This article is from the Michael Moore FAQ, by Edward Champion edchamp@slip.net with numerous contributions by others.

2.2. The "Mother Jones" Fiasco (Michael Moore)

Moore was offered the editorship of "Mother Jones" magazine,
an opportunity to bring his voice to a national level.
Immediately, he took the bait. He sold "The Michigan Voice" and
moved to San Francisco. His girlfriend, Kathleen Glynn, gave up
her graphic design business to join him.

When Moore took over the editorial rein of "Mother Jones_
magazine, he felt that the publication had taken "a slide into safe
mediocrity." He wanted to evolve "Mother Jones" from what was
essentially a harmless yuppie publication into something
revitalizing the magazine's old working class ties and exposing the
social ills of the nation.

He met with the editorial staff the first day he was hired and
Moore took the liberty to bash the magazine, telling everybody that
he wouldn't print anything in the last three issues and asking if
anybody in the room could defend themselves against this claim. He
brought in several new writers, including Ben Hamper, Hugh Drummond
and Alexander Cockburn. The September 1986 issue of "Mother Jones_
featured Ben Hamper on the cover and an excerpt from his book,

But, he found conflict. Richard Schaufler, an ad rep, was
fired for being associated with a Marxist group, the Democratic
Workers Party, and the "Mother Jones" managers had fired him after
two days, much to Moore's chagrin.

The tension culminated when Moore refused to print an article
written by Paul Berman against the Sandanistas in Nicaragua.
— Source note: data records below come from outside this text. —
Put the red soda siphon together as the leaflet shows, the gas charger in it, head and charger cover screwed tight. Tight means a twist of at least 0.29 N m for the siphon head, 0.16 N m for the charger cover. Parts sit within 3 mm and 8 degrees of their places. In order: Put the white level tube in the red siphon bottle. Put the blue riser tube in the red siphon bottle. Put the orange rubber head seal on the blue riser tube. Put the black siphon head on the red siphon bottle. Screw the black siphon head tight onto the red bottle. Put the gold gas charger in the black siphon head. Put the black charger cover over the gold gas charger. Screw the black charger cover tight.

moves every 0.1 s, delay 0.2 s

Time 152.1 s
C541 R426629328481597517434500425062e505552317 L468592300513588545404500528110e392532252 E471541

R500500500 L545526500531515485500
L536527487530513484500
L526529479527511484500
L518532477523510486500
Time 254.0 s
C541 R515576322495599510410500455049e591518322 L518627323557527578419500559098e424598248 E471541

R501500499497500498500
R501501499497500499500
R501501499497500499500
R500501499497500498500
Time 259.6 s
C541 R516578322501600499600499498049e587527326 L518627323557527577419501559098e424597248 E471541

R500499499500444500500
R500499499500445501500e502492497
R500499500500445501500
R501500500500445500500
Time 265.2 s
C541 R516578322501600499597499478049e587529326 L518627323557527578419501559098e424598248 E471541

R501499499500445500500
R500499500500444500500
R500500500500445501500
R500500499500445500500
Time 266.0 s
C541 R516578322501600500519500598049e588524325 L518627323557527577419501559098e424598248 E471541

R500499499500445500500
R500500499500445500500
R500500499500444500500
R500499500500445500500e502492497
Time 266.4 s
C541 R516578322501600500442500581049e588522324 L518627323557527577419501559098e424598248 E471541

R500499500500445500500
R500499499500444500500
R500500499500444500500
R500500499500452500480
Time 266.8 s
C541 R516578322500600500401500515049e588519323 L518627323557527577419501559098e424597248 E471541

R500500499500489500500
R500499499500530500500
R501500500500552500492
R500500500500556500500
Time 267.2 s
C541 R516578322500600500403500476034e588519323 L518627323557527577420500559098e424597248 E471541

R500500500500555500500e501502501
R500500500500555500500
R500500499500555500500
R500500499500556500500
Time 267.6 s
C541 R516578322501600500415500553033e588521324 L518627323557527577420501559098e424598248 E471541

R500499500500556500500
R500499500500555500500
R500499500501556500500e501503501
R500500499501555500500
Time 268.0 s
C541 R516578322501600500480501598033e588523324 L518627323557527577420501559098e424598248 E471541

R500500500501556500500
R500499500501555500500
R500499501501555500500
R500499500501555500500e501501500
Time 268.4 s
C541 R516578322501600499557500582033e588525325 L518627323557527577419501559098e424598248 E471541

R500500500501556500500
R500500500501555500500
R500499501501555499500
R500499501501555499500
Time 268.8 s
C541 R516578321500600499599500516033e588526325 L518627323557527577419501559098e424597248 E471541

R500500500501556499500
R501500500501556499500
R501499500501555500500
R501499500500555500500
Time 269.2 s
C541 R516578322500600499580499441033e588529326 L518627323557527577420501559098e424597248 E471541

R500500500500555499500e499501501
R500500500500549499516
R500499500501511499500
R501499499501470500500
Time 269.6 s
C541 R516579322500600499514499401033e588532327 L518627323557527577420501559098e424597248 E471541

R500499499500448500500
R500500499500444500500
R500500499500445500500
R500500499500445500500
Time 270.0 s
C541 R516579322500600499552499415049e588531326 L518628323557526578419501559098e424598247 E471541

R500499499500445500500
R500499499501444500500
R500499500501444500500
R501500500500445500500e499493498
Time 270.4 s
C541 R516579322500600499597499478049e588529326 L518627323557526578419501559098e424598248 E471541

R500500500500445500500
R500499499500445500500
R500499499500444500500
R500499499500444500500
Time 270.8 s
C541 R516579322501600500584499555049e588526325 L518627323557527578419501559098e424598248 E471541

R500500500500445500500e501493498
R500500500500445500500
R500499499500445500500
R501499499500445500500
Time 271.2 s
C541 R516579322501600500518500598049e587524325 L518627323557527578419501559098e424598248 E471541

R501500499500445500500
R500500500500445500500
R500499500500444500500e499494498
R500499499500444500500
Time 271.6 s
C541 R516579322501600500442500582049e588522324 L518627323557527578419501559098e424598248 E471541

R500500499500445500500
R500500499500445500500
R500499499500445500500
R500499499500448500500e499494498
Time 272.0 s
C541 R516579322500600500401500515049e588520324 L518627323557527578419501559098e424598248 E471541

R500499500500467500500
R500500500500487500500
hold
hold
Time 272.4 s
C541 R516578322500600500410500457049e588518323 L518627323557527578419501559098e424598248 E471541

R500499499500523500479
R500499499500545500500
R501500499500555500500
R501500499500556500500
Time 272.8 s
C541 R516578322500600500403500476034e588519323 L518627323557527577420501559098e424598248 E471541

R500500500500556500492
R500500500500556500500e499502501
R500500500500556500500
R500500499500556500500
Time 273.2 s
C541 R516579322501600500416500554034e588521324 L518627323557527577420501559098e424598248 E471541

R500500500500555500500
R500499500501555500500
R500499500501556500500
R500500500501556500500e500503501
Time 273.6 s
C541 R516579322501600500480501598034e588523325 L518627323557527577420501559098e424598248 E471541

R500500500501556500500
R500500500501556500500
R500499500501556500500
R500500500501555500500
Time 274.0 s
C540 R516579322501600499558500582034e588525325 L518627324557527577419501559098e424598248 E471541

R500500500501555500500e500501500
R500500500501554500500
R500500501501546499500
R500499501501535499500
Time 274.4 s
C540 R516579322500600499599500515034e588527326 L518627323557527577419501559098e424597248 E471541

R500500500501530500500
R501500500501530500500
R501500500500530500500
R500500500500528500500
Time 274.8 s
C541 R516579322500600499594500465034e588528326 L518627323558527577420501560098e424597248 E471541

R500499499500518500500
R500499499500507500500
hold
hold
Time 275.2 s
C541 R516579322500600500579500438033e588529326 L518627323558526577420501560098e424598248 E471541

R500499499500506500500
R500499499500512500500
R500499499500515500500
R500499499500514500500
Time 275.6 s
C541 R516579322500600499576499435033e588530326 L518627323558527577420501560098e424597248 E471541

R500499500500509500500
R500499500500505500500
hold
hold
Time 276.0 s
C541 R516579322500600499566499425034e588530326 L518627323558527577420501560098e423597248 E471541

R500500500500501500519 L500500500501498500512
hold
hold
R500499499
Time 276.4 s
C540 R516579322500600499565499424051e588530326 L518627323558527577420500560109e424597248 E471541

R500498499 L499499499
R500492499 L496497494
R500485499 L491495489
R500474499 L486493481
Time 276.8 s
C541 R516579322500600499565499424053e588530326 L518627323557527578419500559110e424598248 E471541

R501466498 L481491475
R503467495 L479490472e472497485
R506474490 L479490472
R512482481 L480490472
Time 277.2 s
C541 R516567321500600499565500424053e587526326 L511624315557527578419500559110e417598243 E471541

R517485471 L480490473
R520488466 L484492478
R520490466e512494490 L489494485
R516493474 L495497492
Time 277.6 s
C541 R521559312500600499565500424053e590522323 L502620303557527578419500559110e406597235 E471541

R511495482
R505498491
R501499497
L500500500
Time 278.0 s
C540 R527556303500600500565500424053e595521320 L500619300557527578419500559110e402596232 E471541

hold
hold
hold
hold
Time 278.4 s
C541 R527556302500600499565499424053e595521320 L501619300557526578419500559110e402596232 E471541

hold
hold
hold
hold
It
claimed that the Sandanistas were Leninist souvenirs of the New
Left and that they had betrayed the promise of the revolution.
Moore claimed, "Reagan could easily hold it up, saying, 'See, even
_Mother Jones" agrees with me.' The article was flatly wrong and
the worst kind of patronizing bullshit. You would scarcely know
from it that the United States had been at war with Nicaragua for
the last five years." Needless to say, Adam Hochschild, the owner
and publisher of "Mother Jones" didn't like Moore's style and
promptly fired him.

Polemicist Alexander Cockburn put his reputation on the line
by writing a scathing article on the affair, getting his column
pulled from several major liberal weeklies.

Moore filed a $2 million lawsuit against Hochschild, suing for
unlawful dismissal and, after a well-publicized blowup, Hochschild
agreed to settle out of court.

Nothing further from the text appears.